Ahalt calls this serendipity, but this kind of data science doesn’t happen by accident. Call it serendipity by design — the organize books so that browsers find what they need and also stumble upon related information housed on nearby shelves.

‘From paper to digital’

Now more information is stored digitally online than on library shelves. “Between 2002 and 2003, we shifted from collecting data and wisdom from paper and into a digital format,” Ahalt said. “And it has changed everything we do.”

A key challenge in the digital age is to find ways to foster intentional connections among research scientists across different disciplines and universities. At Carolina, RENCI’s powerful and advanced information technology systems make this serendipity by design possible. Data science tools, search engines like Google, internet analytics and cloud services are part of this system.

Each source of information has its own way of collecting and analyzing data, and “it takes a lot of mundane work to clean things up because data doesn’t come into the world tidy and neat or usable,” Ahalt said. “Arranging data in a way that researchers can make subsequent use of it is an important part of what we do.”

RENCI helps to arrange the data so that algorithms can be created to make it easier for researchers to spot important connections in what once seemed random data. The information can be used by researchers, doctors and policy makers — if the algorithms are done well.

“Not everybody is going to trust the arrangement of knowledge by algorithms, nor should they,” Ahalt said. “As academicians, we have to be aware that the algorithms and the way we do computations have the inherent bias both of the data that is used to train the algorithms and the biases of the people who created them.”

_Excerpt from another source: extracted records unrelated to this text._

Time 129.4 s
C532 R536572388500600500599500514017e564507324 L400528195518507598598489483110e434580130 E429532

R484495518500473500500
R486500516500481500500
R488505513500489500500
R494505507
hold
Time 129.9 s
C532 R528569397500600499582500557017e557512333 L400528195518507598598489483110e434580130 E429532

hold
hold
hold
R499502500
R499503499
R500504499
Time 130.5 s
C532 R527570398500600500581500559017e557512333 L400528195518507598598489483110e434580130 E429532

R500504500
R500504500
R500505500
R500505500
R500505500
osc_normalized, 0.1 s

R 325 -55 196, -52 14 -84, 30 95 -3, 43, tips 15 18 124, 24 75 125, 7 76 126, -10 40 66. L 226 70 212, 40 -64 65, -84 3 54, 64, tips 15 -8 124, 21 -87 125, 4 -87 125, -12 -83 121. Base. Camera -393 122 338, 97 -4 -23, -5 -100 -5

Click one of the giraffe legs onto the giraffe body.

“In the digital age, this is what serendipity looks like. And to me, this is a really exciting shift in science for RENCI and Carolina,” Ahalt said, because it “puts the University in a very good position to compete for research dollars and to make knowledge breakthroughs that can impact the world.”

Rise of convergent science

RENCI’s core mission has not changed, Ahalt said, but what has changed is the emergence of data science as the foundational element of convergent science, the problem-centered approach to research that draws together innovators from a span of disciplines to address real-world issues.

University leaders demonstrated Carolina’s deepening commitment to this kind of interdisciplinary work in 2017 when they launched a signature initiative of the Campaign for Carolina, the Institute for Convergent Science, that will provide a place for researchers to increase collaboration and find solutions to the world’s most challenging problems.

RENCI was set up to work on these kinds of complex problems at the intersection of science and society, but also emphasized team science — an emphasis that Ahalt believes reflects Carolina’s collaborative spirit.

“We have a lot of data here, but just as importantly, we have a lot of people who are very open-minded about sharing things and are open to the possibility of doing science in a more inspired way,” Ahalt said.

In addition to putting the University in a very good position in the future to compete for research dollars and to make knowledge breakthroughs, creating serendipity by design will fundamentally change the way Carolina students are educated, Ahalt said.

“If we learn how to manage and extract value from the data that we collect, we can help students understand the process and have them help us. Our students are thirsty for this knowledge. They are living their lives awash in data, and they know they’ve got to be able to master it.”